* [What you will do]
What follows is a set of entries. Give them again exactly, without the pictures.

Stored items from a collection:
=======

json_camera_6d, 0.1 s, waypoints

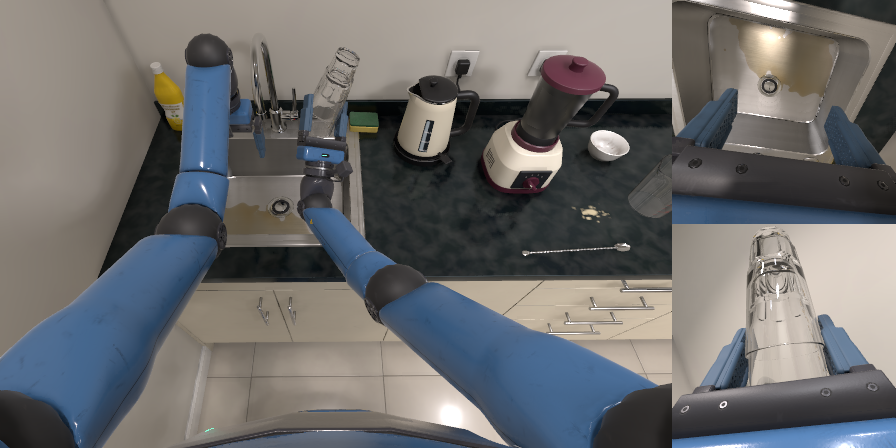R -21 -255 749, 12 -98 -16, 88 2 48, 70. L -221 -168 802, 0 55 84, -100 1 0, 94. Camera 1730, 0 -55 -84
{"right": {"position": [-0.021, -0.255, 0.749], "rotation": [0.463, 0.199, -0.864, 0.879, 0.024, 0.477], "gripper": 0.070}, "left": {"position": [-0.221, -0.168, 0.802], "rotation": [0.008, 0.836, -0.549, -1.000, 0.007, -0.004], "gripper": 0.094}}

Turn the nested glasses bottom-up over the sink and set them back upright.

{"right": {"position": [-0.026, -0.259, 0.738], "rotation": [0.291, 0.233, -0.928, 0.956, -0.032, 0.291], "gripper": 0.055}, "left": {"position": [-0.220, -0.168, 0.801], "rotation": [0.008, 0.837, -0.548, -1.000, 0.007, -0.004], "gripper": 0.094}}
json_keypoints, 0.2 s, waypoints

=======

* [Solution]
json_camera_6d, 0.1 s, waypoints

R -21 -255 749, 12 -98 -16, 88 2 48, 70. L -221 -168 802, 0 55 84, -100 1 0, 94. Camera 1730, 0 -55 -84
{"right": {"position": [-0.021, -0.255, 0.749], "rotation": [0.463, 0.199, -0.864, 0.879, 0.024, 0.477], "gripper": 0.070}, "left": {"position": [-0.221, -0.168, 0.802], "rotation": [0.008, 0.836, -0.549, -1.000, 0.007, -0.004], "gripper": 0.094}}

Turn the nested glasses bottom-up over the sink and set them back upright.

{"right": {"position": [-0.026, -0.259, 0.738], "rotation": [0.291, 0.233, -0.928, 0.956, -0.032, 0.291], "gripper": 0.055}, "left": {"position": [-0.220, -0.168, 0.801], "rotation": [0.008, 0.837, -0.548, -1.000, 0.007, -0.004], "gripper": 0.094}}
json_keypoints, 0.2 s, waypoints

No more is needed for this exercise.